Julia Nawalnaja redet zu ihrer Anhängerschaft aus dem Halbdunkeln. Ihr Gesicht ist nur leicht von Lampen angestrahlt, die Schminke dezent, die Stimme leise. Im perfekt einstudierten Ton verkündet sie, dass sie die Sache ihres Mannes, des professionellen Kreml-Gegners Alexei Nawalny, den Kampf für ein “freies Russland”, von nun an übernehmen wird. Er ist drei Tage zuvor in einem Lager in der sibirischen Region Jamalo-Nenzen plötzlich gestorben. Sie will bald Beweise dafür vorlegen, dass Alexei Nawalny auf Befehl Wladimir Putins ermordet wurde, verspricht sie. Mit allen Details.

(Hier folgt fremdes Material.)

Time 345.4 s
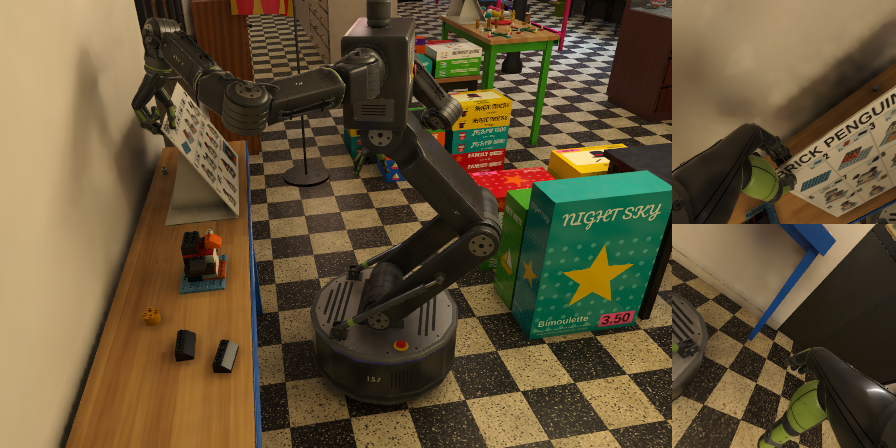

“Wir sagen euch, wer genau und wie dieses Verbrechen ausgeführt hat. Wir werden Namen nennen und Gesichter zeigen.”
Die Videoansprache ist ganz nach den Regeln der psychologischen Kriegsführung formuliert. Nawalnaja wiederholt elfmal, dass Putin Alexei getötet habe. Am Ende spricht sie von Wut, die vermehrt werden müsse.
“Ich bitte Euch, meine Wut zu teilen. Wut, Ärger, Hass auf diejenigen, die es gewagt haben, unsere Zukunft zu zerstören.”
Hass soll die Anhängerschaft zementieren und zum Handeln anstacheln. Ob er eines natürlichen Todes gestorben ist oder infolge eines Auftragsmordes, spielt keine Rolle, fortan ist Nawalny ein Märtyrer, dessen Figur zum Kampf mobilisieren soll. Seine Jünger schwören Rache.
“Mir ist heute klar geworden, dass Putin mich zu hassen gelehrt hat. Diese Kreml-Hure ist der Grund, warum ich Hass empfinde. Ich hoffe, dass ihr sie genauso hasst, wie ich und wir diesen Hass zu einer Kraft werden lassen, die diese Drecksäcke hinwegfegen wird. Wir werden uns für Alexei rächen.”
Das sagt einer der Demonstranten vor der russischen Botschaft im georgischen Tiflis. Wie auch in anderen Hauptstädten, wo viele junge russische “Relokanten” jetzt leben, finden in diesen Tagen spontane Gedenkkundgebungen statt. Die Menge, die fast ausschließlich aus jungen mittelständischen Städtern besteht, ruft: “Putin, verrecke”! Der Hass gilt auch dem russischen Volk. “Mörder. Scheiß-Kreml und Russen-Gesindel”, schreibt einer der Demonstranten auf sein Plakat. Die Mehrheit der Russen hegt indes keinerlei Sympathie für den Kampf Alexei Nawalnys, hielt den charismatischen Populisten für einen Hassprediger und Agenten des Westens und wird voraussichtlich bei den nächsten Präsidentschaftswahlen zum wiederholten Male wieder Wladimir Putin wählen. Dieses Gesindel, es hat in den Augen der Nawalnysten keine bessere Bezeichnung verdient.